Over the next few weeks, due to coronavirus restrictions, many churches will be doing online services and you will be worshiping at home.
The current situation is a good reminder that the Church is the people, not the building. The buildings might close, but the Body of Christ goes on.
I pray that doing online services during these difficult times will keep people connected to Scripture and to each other, if only in a virtual way (Bob used the Zoom app for a meeting with Victor Street Bible Chapel). Going online may even reach completely new people or people who would otherwise be on the fringes of your congregation. God can use online services!
However, doing online services will also emphasize the unhealthy reality that many churches have become “performance” or “entertainment” oriented, with a strong laity/clergy distinction, even in traditions that formally reject sacerdotalism. Instead of worshiping God as a body, in which every member contributes, doing online services will only highlight how many churches today function as worshiptainment for passive people. Watching church on screen—as you would a movie or TV show—just makes it more official. “You just sit there and watch.” Maybe that will be a wake-up call that people need to be actively exercising their gifts within the church so that both can grow and be spiritually healthy.
While it makes sense for churches to do online services during this time, is there an alternative?
I think that, for many families, a better option will be to conduct worship at home. Until now, you might have been very passive in your faith. You have not taken ownership of your Christian life. And you might not have been teaching your kids Christian truth—leaving that job to others. Well, now’s the chance for your family to worship God together. You might start by reading the household passages in the NT (e.g., Ephesians 5-6 and Colossians 3).

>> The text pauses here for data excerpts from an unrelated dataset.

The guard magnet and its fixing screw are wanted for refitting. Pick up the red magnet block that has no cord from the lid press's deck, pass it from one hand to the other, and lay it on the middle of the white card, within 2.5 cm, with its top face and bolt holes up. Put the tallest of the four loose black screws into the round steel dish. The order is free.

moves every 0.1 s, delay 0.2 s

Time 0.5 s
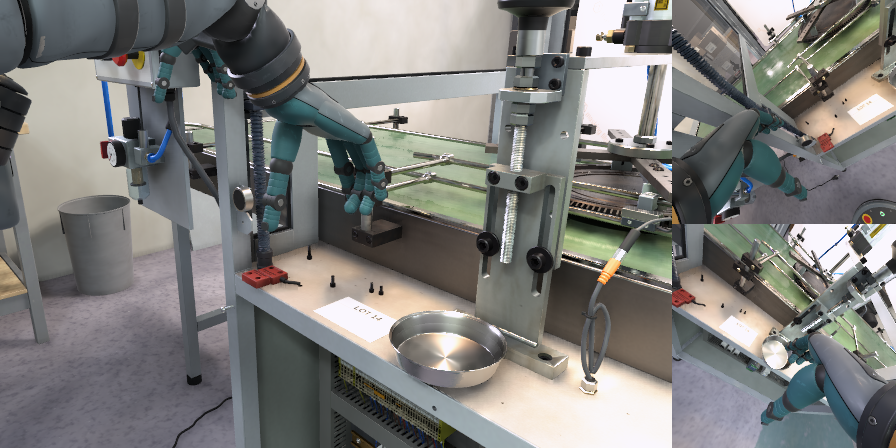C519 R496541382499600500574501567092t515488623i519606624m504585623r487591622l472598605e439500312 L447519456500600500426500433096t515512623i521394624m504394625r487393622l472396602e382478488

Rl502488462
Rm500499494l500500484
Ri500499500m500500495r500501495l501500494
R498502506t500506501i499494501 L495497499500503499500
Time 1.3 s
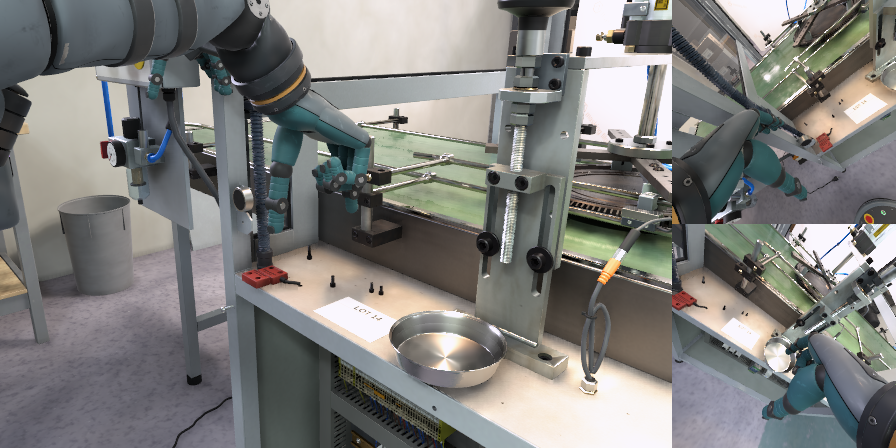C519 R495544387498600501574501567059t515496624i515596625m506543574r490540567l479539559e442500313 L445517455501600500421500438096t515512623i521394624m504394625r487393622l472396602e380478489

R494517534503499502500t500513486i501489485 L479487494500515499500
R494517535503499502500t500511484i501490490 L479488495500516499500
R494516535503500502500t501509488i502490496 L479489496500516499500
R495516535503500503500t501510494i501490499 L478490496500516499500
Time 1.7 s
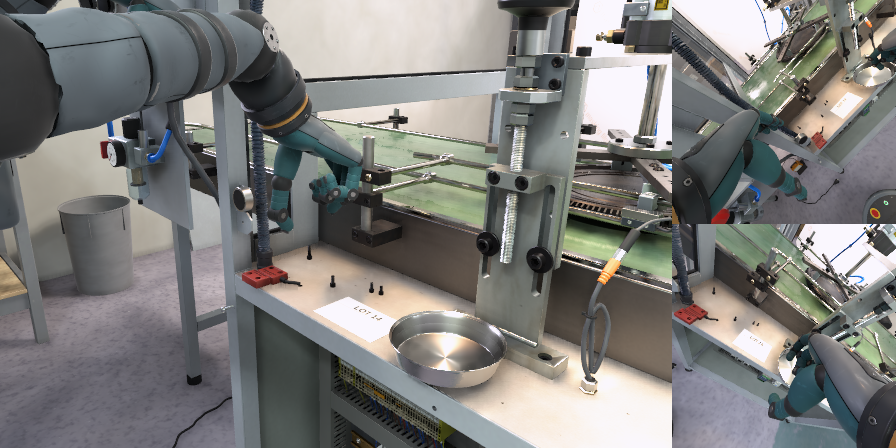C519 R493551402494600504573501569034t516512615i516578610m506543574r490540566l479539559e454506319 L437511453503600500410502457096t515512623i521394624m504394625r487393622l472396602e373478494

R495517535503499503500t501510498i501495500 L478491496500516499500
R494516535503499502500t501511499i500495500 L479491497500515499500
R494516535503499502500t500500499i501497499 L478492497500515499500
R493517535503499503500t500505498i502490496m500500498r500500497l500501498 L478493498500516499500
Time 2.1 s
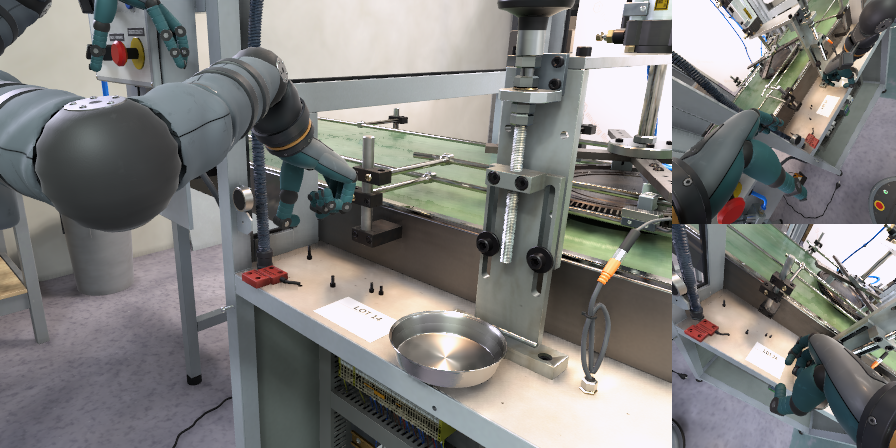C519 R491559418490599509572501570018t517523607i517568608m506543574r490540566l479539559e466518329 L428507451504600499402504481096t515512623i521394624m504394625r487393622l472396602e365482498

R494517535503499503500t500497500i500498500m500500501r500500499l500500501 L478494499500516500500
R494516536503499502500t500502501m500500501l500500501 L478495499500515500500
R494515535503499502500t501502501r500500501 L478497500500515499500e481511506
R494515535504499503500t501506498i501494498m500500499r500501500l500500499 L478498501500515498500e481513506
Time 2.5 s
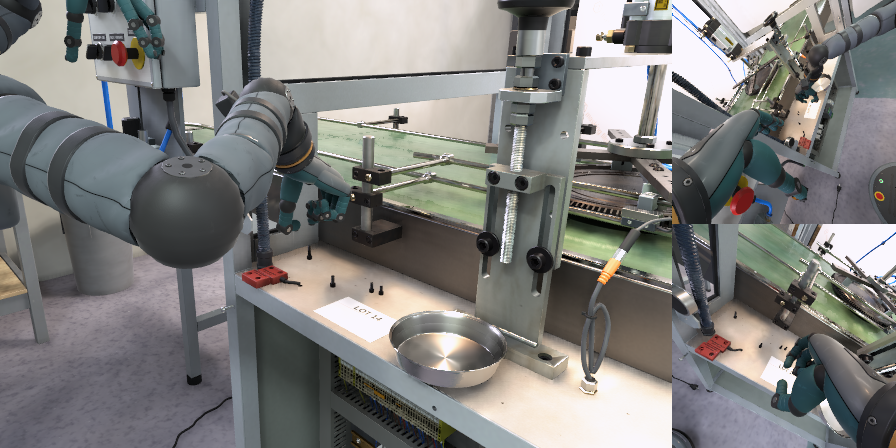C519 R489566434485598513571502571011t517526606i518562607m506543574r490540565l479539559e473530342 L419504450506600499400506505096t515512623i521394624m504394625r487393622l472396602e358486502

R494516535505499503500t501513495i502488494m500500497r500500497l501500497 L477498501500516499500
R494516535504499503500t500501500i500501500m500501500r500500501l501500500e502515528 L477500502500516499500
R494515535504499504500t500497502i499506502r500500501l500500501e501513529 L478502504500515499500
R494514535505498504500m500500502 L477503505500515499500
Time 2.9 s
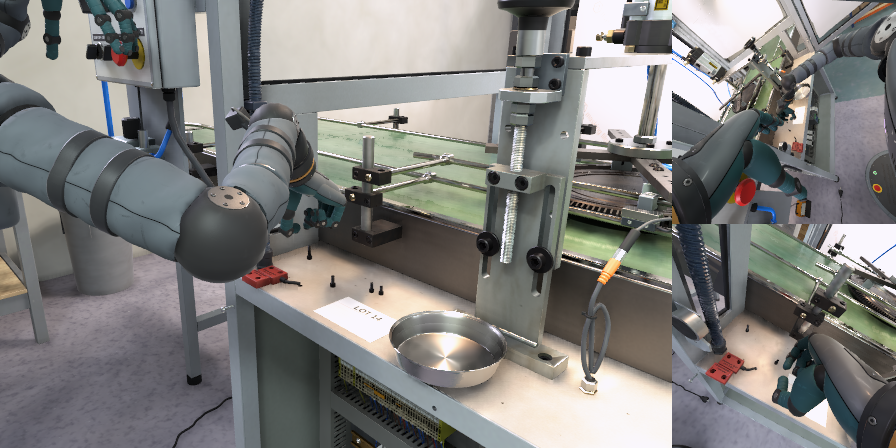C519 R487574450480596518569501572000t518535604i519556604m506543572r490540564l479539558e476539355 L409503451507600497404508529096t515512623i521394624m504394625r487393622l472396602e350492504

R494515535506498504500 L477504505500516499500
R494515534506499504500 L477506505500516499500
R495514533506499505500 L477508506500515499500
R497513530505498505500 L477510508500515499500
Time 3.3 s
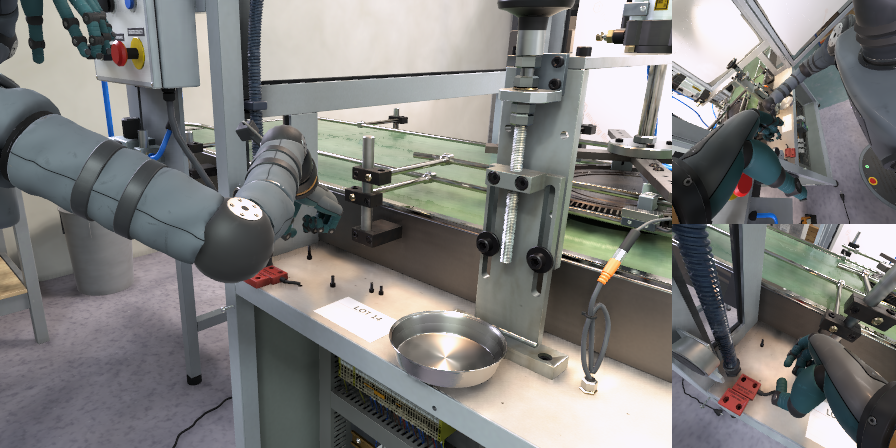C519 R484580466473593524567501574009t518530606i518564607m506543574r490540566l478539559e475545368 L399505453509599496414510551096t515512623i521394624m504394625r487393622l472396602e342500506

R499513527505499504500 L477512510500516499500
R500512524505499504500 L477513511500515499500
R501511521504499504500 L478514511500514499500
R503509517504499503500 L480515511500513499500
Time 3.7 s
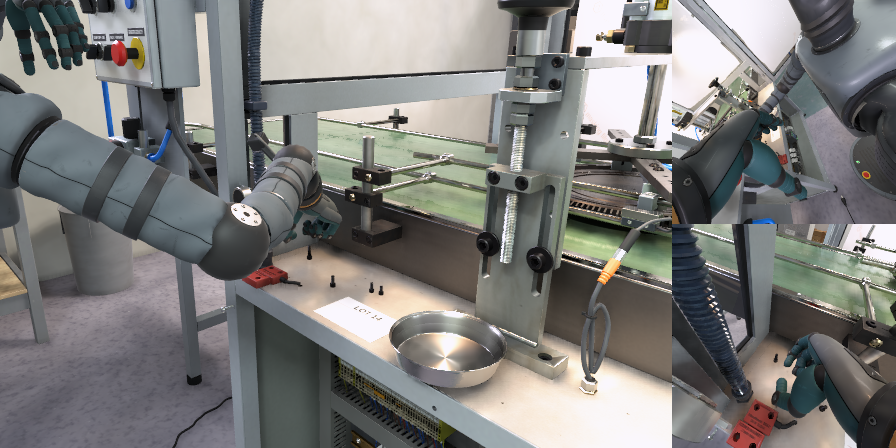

This past Sunday, I worshiped at home with my kids. We do that occasionally anyway, but now we have even more reason to.
The “liturgy” was simple. We opened with prayer. As we prayed, we thought about our neighbors, what different people are going through, and how we all need God. Every kid had a different person on his or her heart and prayed for that neighbor. Then we read Scripture together, and I was pleasantly surprised that Daphne has made so much progress in her reading ability. Next, I taught a simple lesson on Eve’s fall into sin, and how the sin process works. As we discussed it, Zane and Daphne got into a debate over the historicity of Genesis 3, and I was amazed that a five and a seven-year-old had those kinds of questions. In fact, they raised many of the same questions, problems, and points that I’ve heard adults debate! What questions do your kids have, if they only had the chance to ask them? Then we closed with prayer.
Yes, the kids fidgeted. Yes, they moved around and I had to call their attention back to our worship. But we did it. Together.
Conducting family worship is simple. No one but God is watching, so don’t be embarrassed. Try it. You’ll be blessed.
For the most part, my kids do not understand what is happening and have not felt the social effects of the virus. The most disruptive thing they have experienced has been an extended spring break—and they’re not upset by that!
However, if they remember these days at all, I hope it will be as a time when we came together as a family to worship God and to depend on His mercies together.